Mia e Hermes fixaram o olhar novamente em Lúthien. A menina vestia as roupas engraçadas de sempre, tinha o habitual olhar esbugalhado e o sorriso inocente e matreiro estampado no rosto. Com uma das mãos segurava o livro de capa vermelha, e com a outra enrolava o cordão do colar de rolhas. O pé direito batia, pronto para correr se fosse preciso. Mesmo com toda a aparência de lunática, Mia conseguia divisar no olhar da menina que, caso eles negassem algo a ela, Lúthien simplesmente arranjaria um jeito de descobrir. Ela podia ser persistente e estável como a Terra. A força que o olhar de Lúthien estampava naquele momento, somado ao fato de ela ser a filha de um dos casais Renegados, assim como Hermes e Mia, produzia uma sensação de confiança na ruiva. E além disso, Wyrda deixou bem claro que encontrariam o livro que precisavam nas mãos daquela que representava o quarto elemento. Embora não tivesse provas, Mia sentia a empatia pela loirinha crescer quando a encarou no fundo dos olhos negros e determinados. Lúthien já estava envolvida até o pescoço com aquela história, e talvez era para ser mesmo daquele jeito.
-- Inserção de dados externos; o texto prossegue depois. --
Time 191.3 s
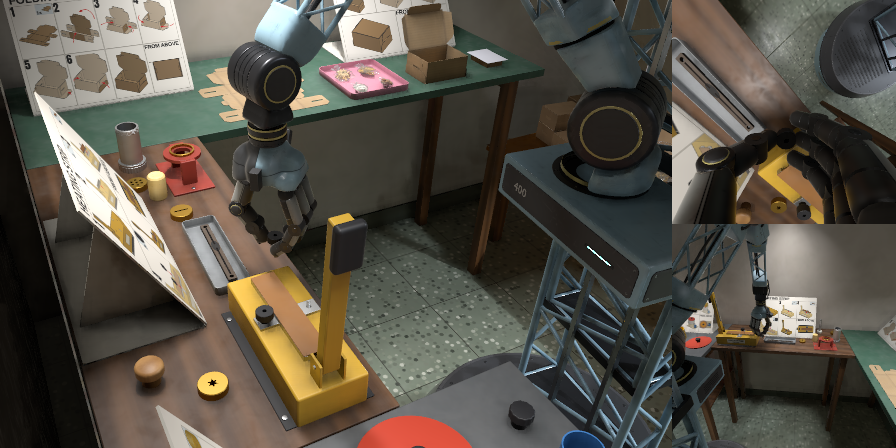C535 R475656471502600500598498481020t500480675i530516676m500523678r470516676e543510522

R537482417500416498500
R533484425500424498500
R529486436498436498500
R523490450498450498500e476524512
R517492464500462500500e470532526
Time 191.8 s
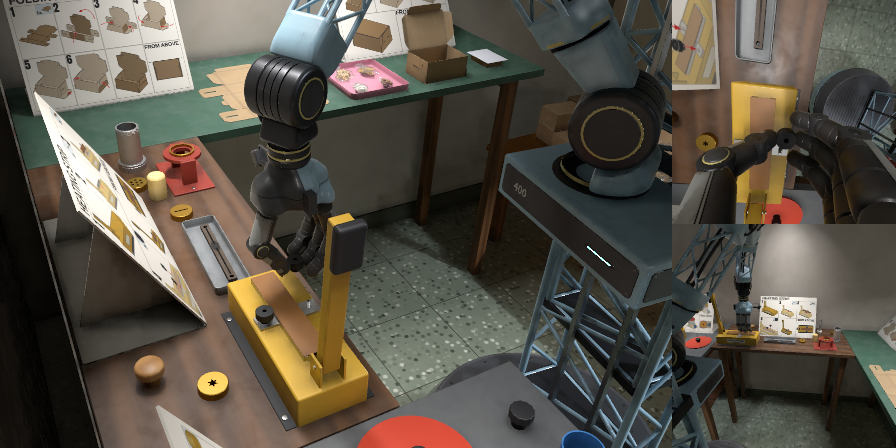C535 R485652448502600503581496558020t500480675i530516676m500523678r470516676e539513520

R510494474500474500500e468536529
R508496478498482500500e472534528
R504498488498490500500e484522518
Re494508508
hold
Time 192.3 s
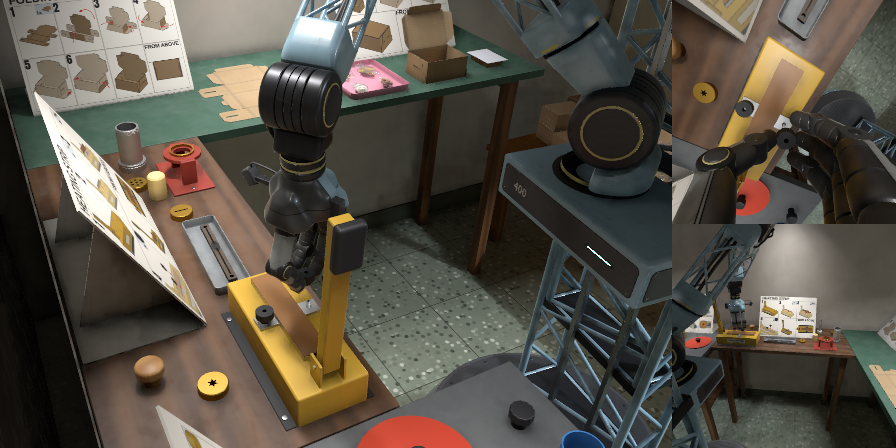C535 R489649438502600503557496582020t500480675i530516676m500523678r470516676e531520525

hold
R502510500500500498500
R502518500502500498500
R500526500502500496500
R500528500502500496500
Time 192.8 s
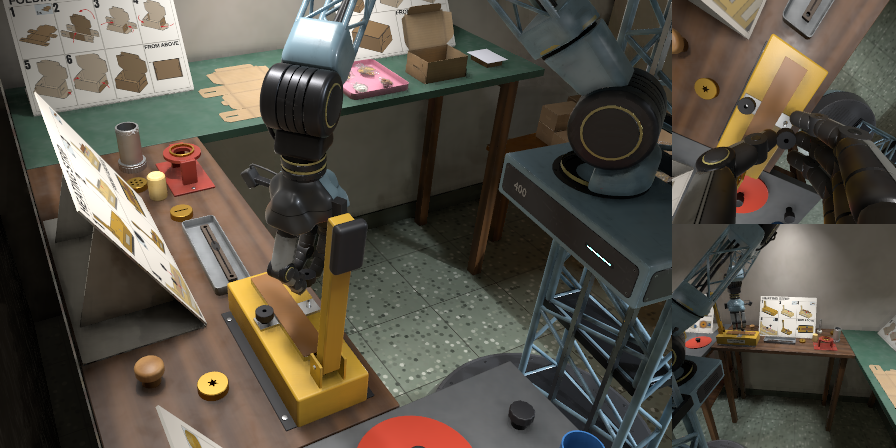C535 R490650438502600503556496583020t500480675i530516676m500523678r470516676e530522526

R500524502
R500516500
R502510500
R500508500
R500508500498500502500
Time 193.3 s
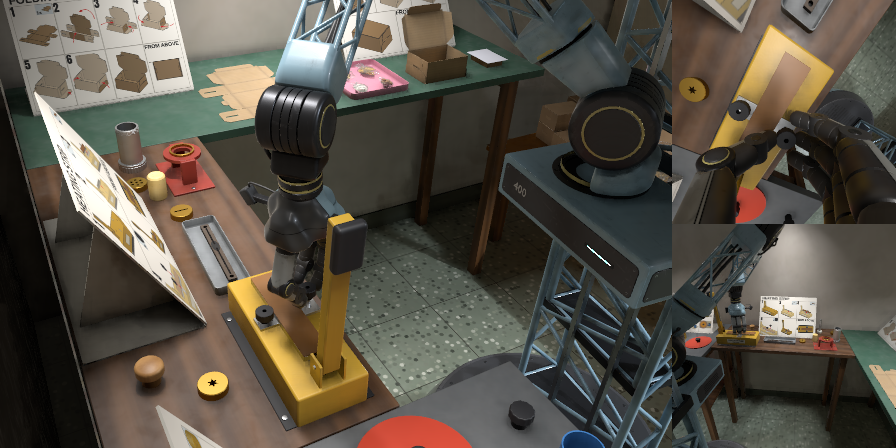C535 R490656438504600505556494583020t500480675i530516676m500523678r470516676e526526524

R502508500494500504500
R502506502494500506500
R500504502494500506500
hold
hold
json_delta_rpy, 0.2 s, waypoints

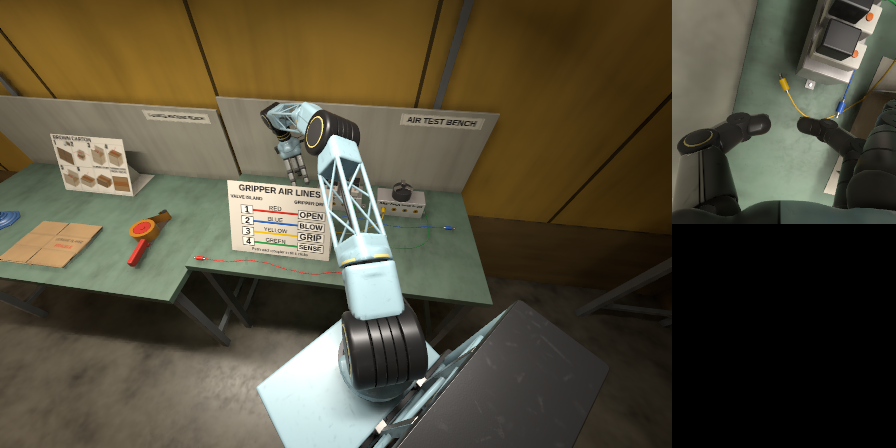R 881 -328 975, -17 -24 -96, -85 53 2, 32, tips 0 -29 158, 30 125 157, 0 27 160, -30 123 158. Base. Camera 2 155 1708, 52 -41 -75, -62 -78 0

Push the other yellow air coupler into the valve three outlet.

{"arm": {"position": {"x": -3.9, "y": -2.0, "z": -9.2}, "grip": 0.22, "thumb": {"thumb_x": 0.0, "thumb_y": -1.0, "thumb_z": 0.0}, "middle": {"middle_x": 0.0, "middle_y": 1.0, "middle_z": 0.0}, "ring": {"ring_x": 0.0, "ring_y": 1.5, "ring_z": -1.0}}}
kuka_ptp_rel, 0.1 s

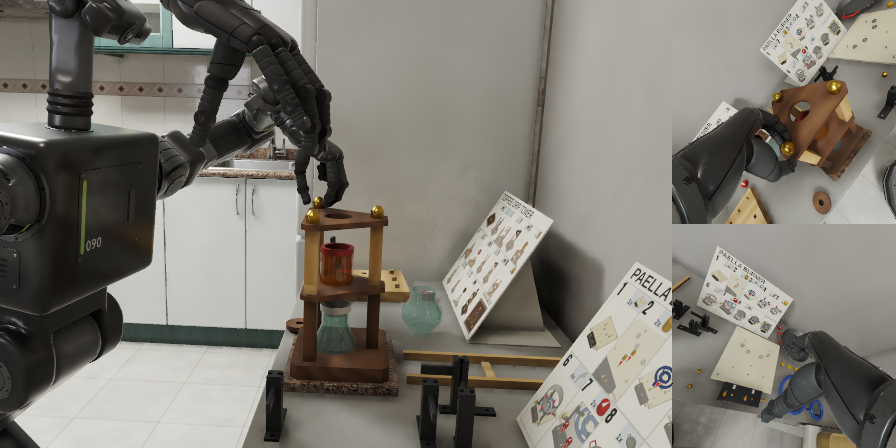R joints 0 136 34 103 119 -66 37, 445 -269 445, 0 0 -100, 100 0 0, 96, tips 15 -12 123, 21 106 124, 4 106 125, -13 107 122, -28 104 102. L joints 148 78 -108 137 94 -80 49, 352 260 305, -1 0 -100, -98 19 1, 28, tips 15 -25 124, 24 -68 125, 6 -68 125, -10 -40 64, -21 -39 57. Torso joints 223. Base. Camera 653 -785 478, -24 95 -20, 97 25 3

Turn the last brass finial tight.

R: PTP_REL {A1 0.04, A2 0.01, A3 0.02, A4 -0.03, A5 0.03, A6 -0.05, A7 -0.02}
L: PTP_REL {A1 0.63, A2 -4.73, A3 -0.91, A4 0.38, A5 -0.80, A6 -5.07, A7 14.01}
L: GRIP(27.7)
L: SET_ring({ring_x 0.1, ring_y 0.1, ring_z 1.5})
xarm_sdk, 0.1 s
Vencida pelos próprios argumentos, Mia encarou os fatos:
- Anda, Lúthien. Conte-nos onde encontrou este livro e o que você leu antes de nós dois chegarmos novamente.
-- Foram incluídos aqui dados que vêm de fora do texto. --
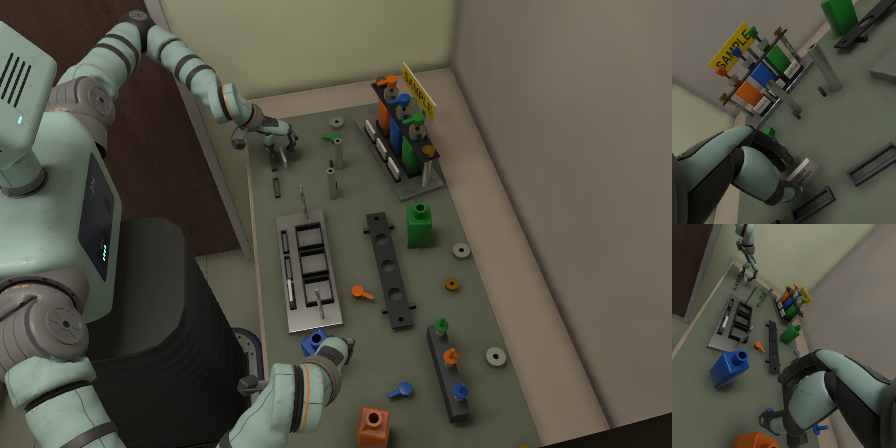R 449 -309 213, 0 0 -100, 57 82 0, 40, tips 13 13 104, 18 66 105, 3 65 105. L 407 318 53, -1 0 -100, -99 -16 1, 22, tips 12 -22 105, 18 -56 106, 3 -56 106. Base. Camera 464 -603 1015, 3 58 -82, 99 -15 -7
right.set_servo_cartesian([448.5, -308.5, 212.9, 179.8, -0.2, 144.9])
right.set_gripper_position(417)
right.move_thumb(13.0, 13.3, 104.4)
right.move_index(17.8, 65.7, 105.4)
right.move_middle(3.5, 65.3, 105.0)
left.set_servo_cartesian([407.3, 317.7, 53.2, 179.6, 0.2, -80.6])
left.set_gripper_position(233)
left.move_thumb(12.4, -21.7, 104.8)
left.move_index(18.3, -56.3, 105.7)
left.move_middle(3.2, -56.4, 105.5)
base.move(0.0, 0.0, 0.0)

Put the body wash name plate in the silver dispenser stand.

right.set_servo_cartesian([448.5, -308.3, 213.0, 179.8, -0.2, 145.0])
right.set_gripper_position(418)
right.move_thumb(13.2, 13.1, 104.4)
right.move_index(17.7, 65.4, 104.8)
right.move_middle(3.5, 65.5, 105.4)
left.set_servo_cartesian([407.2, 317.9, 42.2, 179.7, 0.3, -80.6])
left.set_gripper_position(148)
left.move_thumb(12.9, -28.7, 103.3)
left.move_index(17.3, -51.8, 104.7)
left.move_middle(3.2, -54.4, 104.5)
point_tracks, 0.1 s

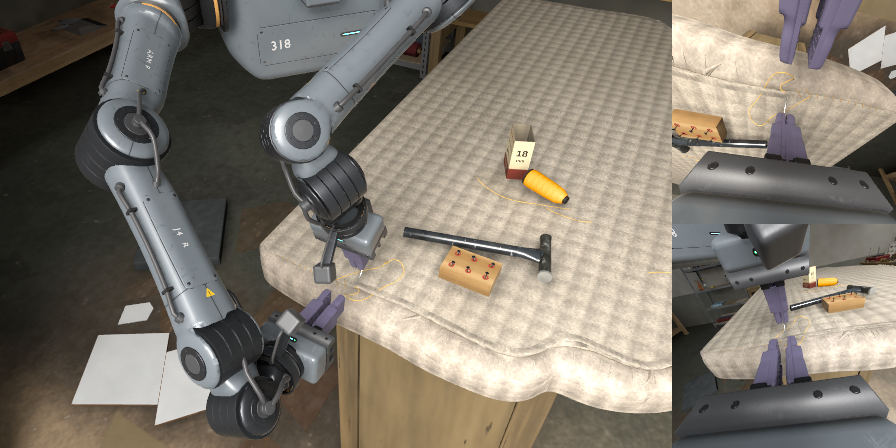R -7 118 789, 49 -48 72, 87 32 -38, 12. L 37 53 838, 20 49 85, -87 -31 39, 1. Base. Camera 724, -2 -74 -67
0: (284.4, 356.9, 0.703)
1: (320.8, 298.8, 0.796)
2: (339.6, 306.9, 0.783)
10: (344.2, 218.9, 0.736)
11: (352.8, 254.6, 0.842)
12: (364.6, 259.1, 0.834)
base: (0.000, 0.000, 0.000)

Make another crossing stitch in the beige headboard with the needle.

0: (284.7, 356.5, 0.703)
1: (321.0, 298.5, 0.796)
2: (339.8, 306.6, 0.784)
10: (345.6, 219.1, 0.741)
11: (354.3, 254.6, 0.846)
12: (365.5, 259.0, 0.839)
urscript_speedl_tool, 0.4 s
Parecendo absolutamente deliciada e satisfeita, Lúthien se sentou no chão, ajeitando o vestido florido de forma a proteger as pernas, como se as meias negras de lã não bastassem para aquecê-la. A loira começou a folhear o livro. Das páginas amareladas se desprendiam pequenos flocos de poeira, provocando espirros em Hermes quando ele sentou ao lado da loira para acompanhar o raciocínio.
- Primeiro, eu não consegui o livro. Quando entrei aqui, observei as prateleiras e a poltrona, e ele estava lá, em cima dela – Lúthien se deteve em uma ilustração bruxa, onde quatro pessoas se moviam com desenvoltura, vestidas com um figurino de gala que só poderia pertencer à Idade Média inglesa. – Vejam só o que diz aqui na legenda: “Salazar Slytherin, Godric Griffyndor, Helga HufflePuff e Rowena Ravenclaw – os quatro fundadores da Escola de Magia e Bruxaria de Hogwarts”. Nossos pais estudaram lá, não é isso?
Mia não conseguia responder. A única coisa que prendia sua atenção era a imagem de Rowena Ravenclaw. Era como se a ruiva já tivesse visto aquela mulher antes, mas não conseguia se lembrar exatamente onde.
Hermes também parecia envolvido pela foto. Tanto que deu um ligeiro pulo quando Lúthien voltou a falar:
- Este livro conta a história da Fundação de Hogwarts. Os quatro amigos e bruxos conseguiram escapar das fogueiras da Inquisição e resolveram que precisariam de um jeito melhor de difundir os conhecimentos mágicos, pois apenas o boca a boca de mestre para pupilo faria com que a magia entrasse em extinção. Juntos, resolveram fundar uma escola para ensinar bruxaria às crianças que apresentassem indícios de magia. Eles concordavam que deveria haver uma espécie de seleção para a escolha dos alunos. Mas, como nem todos compartilhavam da mesma opinião, cada um achava que o critério de seleção deveria ser feito de uma forma diferente. Griffyndor acreditava que apenas os corajosos é que deveriam ter a honra de estudar em sua escola. Já Ravenclaw priorizava a inteligência daqueles que queriam aprender e compreender a magia. Slytherin, por sua vez, só queria aceitar bruxos puro-sangue, de linhagem nobre. Hufflepuff não fazia qualquer restrição, e achava que todos aqueles que quisessem tinham o direito de aprender e dominar a magia. Mesmo com as diferenças, fundaram a Escola de Magia e Bruxaria de Hogwarts, e a solução encontrada foi a divisão em quatro casas, cada qual dirigida por um fundador, e que aceitaria os alunos condizentes com as habilidades que prezavam. Griffyndor foi o responsável pela criação do Chapéu Seletor, um velho chapéu que selecionava os alunos de acordo com suas habilidades pessoais, para cada uma das quatro Casas: Grifinória, Corvinal, Lufa-Lufa e Sonserina, uma homenagem a seus próprios fundadores.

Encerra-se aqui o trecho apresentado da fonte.